Linear regression adjustment is commonly used to analyse randomised controlled experiments due to its efficiency and robustness against model misspecification. Current testing and interval estimation procedures leverage the asymptotic distribution of such estimators to provide Type-I error and coverage guarantees that hold only at a single sample size. Here, we develop the theory for the anytime-valid analogues of such procedures, enabling linear regression adjustment in the sequential analysis of randomised experiments. We first provide sequential $F$-tests and confidence sequences for the parametric linear model, which provide time-uniform Type-I error and coverage guarantees that hold for all sample sizes. We then relax all linear model parametric assumptions in randomised designs and provide nonparametric model-free sequential tests and confidence sequences for treatment effects. This formally allows experiments to be continuously monitored for significance, stopped early, and safeguards against statistical malpractices in data collection. A particular feature of our results is their simplicity. Our test statistics and confidence sequences all emit closed-form expressions, which are functions of statistics directly available from a standard linear regression table. We illustrate our methodology with the sequential analysis of software A/B experiments at Netflix, performing regression adjustment with pre-treatment outcomes.

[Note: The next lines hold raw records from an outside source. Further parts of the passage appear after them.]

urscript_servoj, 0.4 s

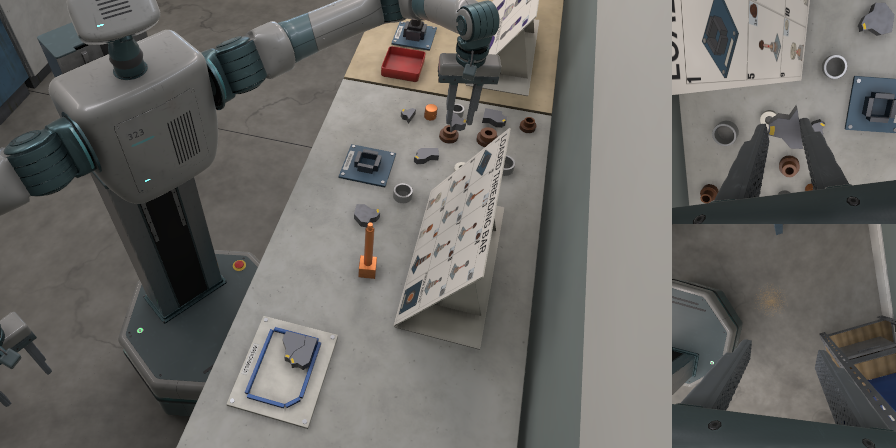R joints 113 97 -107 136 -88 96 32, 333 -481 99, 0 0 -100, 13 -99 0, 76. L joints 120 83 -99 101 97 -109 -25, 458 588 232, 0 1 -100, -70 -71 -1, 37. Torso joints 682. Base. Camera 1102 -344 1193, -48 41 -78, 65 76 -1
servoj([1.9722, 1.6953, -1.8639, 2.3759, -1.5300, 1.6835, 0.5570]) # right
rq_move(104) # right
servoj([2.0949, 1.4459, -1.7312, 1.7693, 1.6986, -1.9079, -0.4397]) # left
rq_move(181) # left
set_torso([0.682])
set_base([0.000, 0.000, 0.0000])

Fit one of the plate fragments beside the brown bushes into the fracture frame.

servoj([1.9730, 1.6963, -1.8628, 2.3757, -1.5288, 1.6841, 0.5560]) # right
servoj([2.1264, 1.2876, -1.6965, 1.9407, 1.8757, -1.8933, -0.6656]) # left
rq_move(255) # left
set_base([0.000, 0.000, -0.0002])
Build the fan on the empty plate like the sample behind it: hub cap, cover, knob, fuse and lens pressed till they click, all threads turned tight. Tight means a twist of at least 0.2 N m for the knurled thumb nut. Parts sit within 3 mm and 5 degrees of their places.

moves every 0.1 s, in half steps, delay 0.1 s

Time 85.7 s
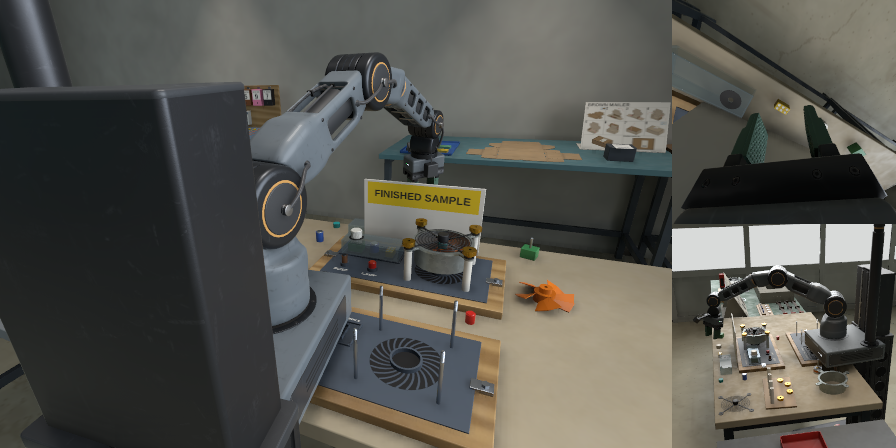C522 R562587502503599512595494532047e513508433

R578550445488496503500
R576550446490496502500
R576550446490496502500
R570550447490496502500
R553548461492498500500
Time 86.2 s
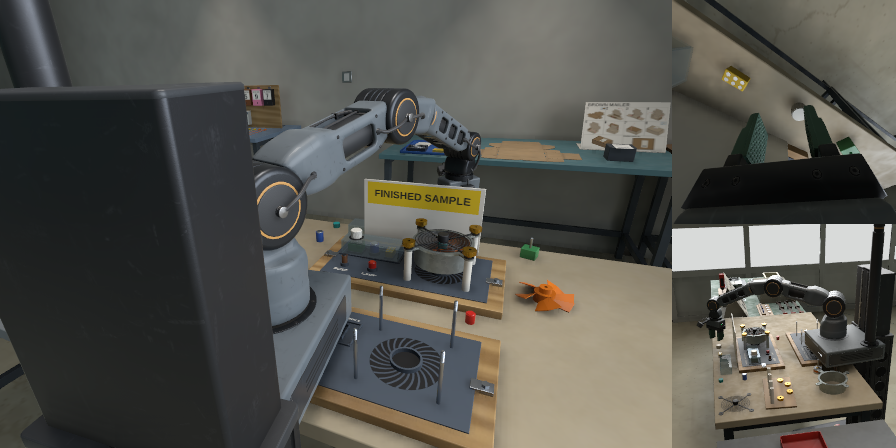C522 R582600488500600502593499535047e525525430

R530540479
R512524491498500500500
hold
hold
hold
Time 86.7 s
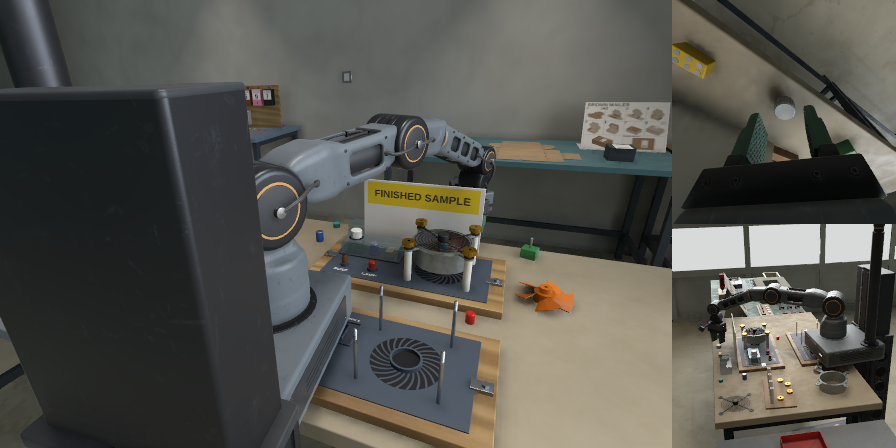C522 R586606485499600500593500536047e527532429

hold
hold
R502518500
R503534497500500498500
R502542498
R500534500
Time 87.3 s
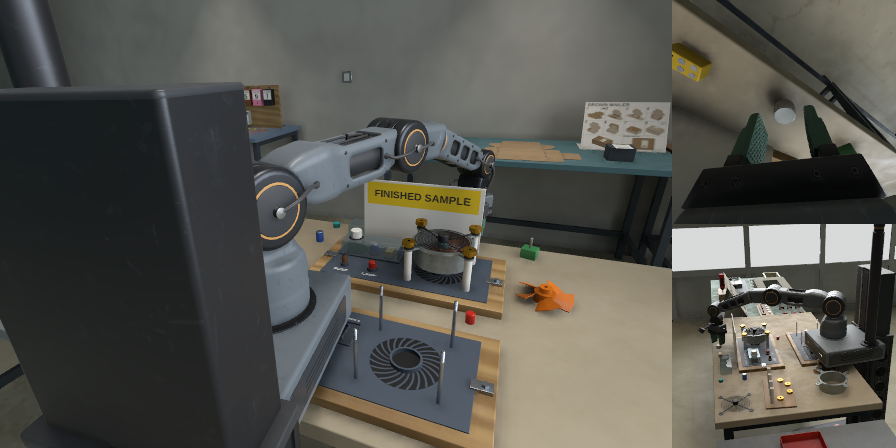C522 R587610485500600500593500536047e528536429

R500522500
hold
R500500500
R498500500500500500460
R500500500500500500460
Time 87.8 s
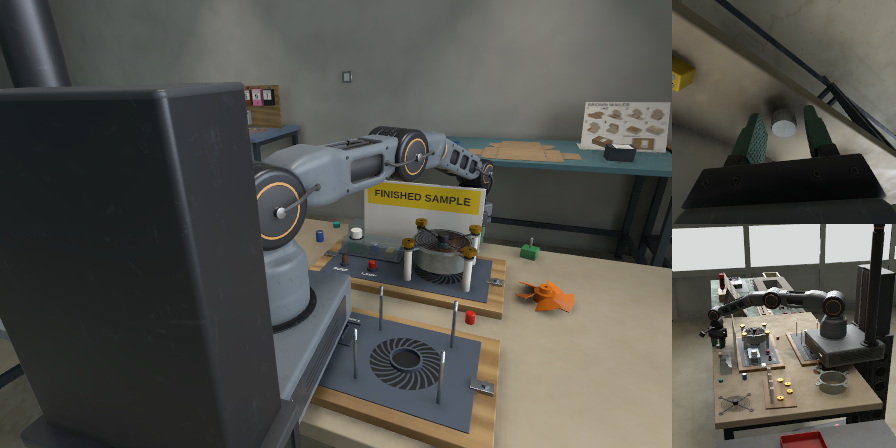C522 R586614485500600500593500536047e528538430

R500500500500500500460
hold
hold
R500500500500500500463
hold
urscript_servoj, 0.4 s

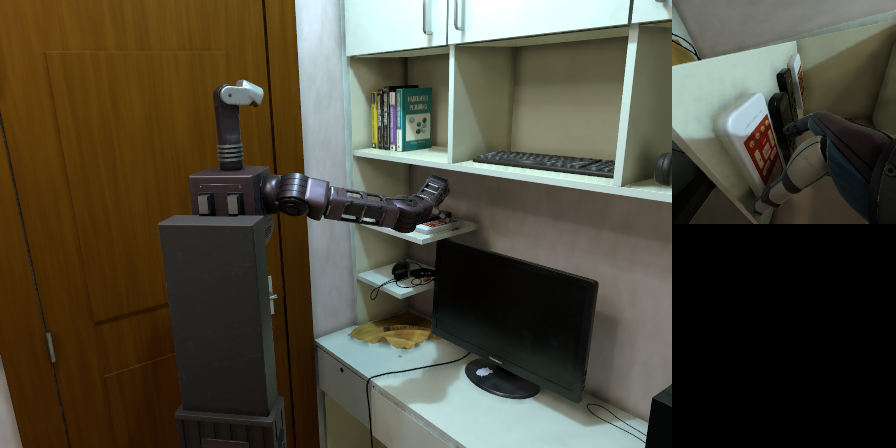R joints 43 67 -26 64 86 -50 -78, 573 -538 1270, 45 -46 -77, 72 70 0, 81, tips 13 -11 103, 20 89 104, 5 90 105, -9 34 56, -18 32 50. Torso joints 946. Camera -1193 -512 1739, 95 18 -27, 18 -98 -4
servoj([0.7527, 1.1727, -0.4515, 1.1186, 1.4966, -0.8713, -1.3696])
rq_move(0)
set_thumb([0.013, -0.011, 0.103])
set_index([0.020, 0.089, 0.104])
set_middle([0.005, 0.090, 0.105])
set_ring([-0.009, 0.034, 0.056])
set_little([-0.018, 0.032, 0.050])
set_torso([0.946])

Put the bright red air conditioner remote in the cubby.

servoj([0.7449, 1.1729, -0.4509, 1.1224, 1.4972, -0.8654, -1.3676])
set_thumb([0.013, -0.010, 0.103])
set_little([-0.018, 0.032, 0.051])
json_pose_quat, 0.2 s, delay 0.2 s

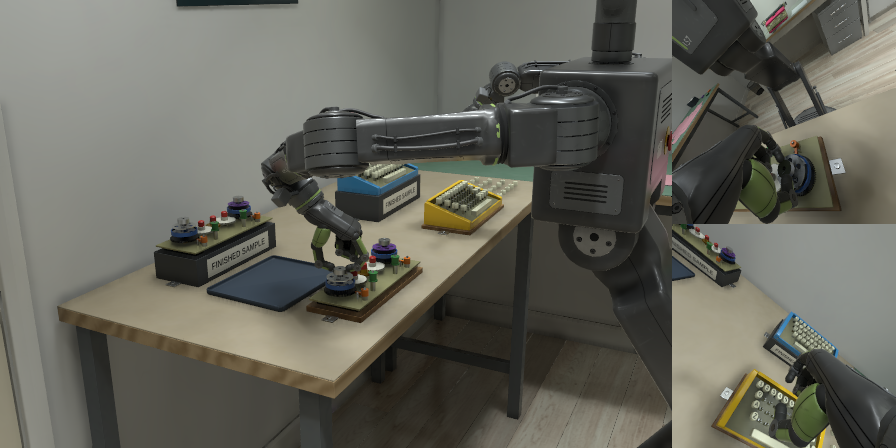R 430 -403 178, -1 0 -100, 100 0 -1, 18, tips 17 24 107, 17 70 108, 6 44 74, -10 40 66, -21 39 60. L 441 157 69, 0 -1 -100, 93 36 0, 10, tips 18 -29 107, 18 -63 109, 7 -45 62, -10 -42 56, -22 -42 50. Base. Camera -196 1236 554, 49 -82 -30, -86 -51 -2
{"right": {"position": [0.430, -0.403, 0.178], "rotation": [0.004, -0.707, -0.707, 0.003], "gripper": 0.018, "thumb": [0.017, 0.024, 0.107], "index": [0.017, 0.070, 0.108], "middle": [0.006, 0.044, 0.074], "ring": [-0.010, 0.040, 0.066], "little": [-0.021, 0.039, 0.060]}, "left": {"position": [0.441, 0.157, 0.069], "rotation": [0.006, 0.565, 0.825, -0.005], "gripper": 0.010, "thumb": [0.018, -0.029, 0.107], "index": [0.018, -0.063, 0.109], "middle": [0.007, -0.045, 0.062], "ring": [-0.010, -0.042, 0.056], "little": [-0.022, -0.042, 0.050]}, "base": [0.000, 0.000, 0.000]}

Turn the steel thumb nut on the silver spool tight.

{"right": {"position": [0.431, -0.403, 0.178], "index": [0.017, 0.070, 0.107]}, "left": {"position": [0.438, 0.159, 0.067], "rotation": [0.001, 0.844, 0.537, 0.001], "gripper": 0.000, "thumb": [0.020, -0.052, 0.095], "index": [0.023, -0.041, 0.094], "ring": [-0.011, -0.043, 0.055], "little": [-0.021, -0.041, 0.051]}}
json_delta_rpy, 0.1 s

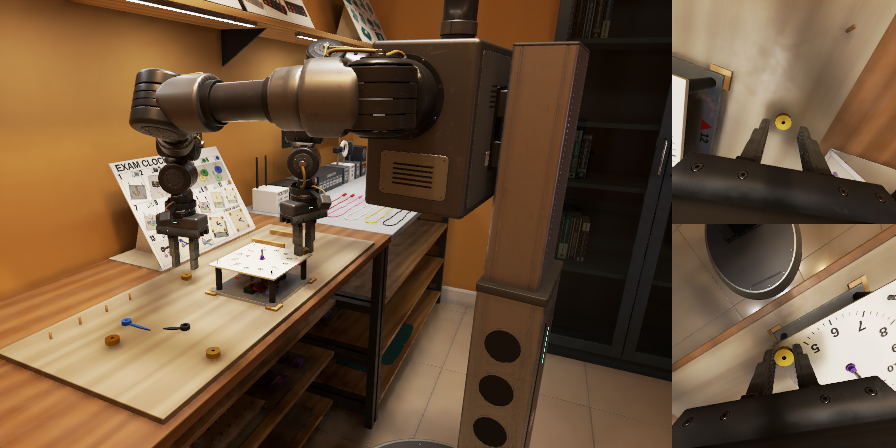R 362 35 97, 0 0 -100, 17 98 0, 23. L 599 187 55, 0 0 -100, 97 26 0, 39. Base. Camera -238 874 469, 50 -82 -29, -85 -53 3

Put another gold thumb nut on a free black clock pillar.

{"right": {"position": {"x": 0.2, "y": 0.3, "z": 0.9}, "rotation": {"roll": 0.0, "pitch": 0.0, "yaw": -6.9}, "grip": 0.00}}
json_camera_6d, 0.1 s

翻译：线性回归调整因其高效性及对模型误设的稳健性，常被用于分析随机对照实验。当前的检验与区间估计方法利用此类估计量的渐近分布，仅能在单一样本量下保证第一类错误率和覆盖率。本文发展了此类方法的全时段有效理论，使线性回归调整能够用于随机实验的序贯分析。首先，我们针对参数线性模型提出序贯F检验和置信序列，为所有样本量提供时间一致的第一类错误率和覆盖率保证。随后，我们在随机化设计中放宽所有线性模型参数假设，为非参数模型提供无模型假设的序贯检验和治疗效应置信序列。这正式允许实验被连续监测显著性、提前终止，并防止数据收集中的统计不当行为。我们结果的一个独特之处在于其简洁性：所有检验统计量和置信序列均具有闭合表达式，且可直接由标准线性回归表中的统计量计算得出。我们通过Netflix软件A/B实验的序贯分析（利用预处理结果进行回归调整）展示了该方法的应用。